A classical choice for the feature vector is \(\phi_j(x) = x^{j-1}\). In this way, for a given \(K>0\), \(\phi(x)\) represents the vector of the first \(K\) monomial in \(x\), i.e.

\[ \phi(x) = [1, x, x^2, \dots, x^{K-1}]^T \]

and \(f_\theta(x)\) is a \(K-1\)-th degree polynomial. For this reason, \(f_\theta(x)\) is called polynomial regression model for this choice of \(\phi_j(x)\).

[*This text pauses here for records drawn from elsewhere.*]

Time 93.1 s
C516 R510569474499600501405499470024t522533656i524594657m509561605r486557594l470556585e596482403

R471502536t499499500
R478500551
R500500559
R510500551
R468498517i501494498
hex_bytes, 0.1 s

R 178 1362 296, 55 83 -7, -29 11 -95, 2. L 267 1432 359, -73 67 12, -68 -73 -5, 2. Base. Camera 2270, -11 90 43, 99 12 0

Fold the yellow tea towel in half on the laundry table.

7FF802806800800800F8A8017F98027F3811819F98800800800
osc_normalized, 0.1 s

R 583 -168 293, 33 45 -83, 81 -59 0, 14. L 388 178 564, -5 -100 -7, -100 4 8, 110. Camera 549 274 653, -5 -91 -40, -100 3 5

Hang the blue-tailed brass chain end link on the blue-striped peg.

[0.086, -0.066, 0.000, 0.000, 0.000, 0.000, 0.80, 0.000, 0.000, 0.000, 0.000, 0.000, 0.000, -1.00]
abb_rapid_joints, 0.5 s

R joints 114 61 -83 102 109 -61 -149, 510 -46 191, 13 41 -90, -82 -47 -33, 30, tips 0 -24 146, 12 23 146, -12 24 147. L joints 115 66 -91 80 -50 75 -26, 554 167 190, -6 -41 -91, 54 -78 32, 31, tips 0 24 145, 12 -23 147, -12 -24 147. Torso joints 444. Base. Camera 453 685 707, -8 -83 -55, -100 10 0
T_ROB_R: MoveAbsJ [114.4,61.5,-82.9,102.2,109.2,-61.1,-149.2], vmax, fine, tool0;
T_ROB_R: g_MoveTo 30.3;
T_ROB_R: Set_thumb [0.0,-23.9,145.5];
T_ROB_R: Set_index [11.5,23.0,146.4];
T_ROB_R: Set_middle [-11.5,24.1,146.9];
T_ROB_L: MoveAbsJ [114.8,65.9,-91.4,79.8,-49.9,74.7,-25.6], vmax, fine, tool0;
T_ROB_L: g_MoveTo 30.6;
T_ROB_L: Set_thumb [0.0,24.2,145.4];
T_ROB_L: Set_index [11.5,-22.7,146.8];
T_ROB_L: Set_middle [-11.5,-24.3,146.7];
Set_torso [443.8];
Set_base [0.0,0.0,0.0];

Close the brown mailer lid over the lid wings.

When the loss function \(\ell(\theta; X, Y)\) is the Mean Squared Error, training a polynomial regression model is similar to the training of the linear regression model. In particular, if:

\[\begin{split} \Phi(X) = \begin{bmatrix} 1 & 1 & \dots & 1 \\ x^1 & x^2 & \dots & x^N \\ (x^1)^2 & (x^2)^2 & \dots & (x^N)^2 \\ \vdots & \vdots & \dots & \vdots \\ (x^1)^{K-1} & (x^2)^{K-1} & \dots & (x^N)^{K-1} \end{bmatrix}, \qquad Y = \begin{bmatrix} y^1 & y^2 & \dots & y^N \end{bmatrix}, \end{split}\]

then:

\[ \ell(\theta; X, Y) = \frac{1}{N} || \Phi(X)^T \theta - Y ||_2^2, \]

whose normal equations read:

\[ \Phi(X)\Phi(X)^T \theta = \Phi(X) Y. \]

Exercise: Train a polynomial regression model over the data above. Try different values for the polynomial degree \(K\). Compare the results with the polynomial: \(f(x) = 4x^2 - 3x^4\). What do you observe for large values of \(K\) (e.g. \(K=8\))? Repeat the experiment by training it on the data from poly_regression_large.csv. Do you observe something?